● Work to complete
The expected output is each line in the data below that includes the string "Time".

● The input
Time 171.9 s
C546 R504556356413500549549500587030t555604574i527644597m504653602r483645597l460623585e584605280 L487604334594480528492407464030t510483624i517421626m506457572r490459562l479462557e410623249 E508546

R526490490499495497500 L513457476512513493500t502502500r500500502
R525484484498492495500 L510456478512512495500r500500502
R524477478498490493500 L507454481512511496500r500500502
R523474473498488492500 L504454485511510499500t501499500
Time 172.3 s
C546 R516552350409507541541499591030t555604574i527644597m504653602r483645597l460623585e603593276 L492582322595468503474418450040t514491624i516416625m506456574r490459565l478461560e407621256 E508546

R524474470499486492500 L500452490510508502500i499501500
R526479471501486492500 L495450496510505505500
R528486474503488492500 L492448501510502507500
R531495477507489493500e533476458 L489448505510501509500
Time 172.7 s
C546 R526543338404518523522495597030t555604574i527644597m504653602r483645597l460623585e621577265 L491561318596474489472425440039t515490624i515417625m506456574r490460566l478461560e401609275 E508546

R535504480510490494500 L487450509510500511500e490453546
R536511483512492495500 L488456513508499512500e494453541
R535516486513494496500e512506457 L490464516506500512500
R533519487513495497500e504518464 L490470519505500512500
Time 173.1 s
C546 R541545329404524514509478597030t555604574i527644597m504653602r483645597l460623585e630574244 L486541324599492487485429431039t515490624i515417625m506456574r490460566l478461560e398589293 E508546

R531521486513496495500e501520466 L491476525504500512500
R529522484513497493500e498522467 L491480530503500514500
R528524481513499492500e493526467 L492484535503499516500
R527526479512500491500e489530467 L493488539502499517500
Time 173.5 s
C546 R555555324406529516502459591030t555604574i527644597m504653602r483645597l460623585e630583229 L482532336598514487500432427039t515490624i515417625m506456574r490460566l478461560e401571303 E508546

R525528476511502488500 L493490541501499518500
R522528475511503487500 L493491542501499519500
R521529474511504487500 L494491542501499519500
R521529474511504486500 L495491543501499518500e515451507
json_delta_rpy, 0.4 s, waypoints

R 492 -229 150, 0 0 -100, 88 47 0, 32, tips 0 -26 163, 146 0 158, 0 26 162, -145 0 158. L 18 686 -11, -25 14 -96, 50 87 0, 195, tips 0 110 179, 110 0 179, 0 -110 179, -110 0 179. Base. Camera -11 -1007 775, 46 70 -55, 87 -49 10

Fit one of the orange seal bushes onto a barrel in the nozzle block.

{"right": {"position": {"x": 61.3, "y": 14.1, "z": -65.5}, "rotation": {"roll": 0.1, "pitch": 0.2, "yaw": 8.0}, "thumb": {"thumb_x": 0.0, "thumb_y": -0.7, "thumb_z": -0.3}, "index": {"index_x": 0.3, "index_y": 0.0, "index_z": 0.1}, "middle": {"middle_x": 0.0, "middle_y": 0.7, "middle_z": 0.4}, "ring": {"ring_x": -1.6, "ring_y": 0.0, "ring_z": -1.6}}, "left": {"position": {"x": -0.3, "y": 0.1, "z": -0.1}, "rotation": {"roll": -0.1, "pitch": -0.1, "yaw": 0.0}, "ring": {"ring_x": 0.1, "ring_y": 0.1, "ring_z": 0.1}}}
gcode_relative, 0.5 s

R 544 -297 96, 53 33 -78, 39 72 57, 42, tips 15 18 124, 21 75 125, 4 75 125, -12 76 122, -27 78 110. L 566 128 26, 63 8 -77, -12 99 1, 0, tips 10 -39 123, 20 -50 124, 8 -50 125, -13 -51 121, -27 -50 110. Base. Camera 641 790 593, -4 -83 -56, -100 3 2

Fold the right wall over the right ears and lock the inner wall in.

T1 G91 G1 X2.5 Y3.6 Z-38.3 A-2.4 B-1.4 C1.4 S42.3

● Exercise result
Time 171.9 s
Time 172.3 s
Time 172.7 s
Time 173.1 s
Time 173.5 s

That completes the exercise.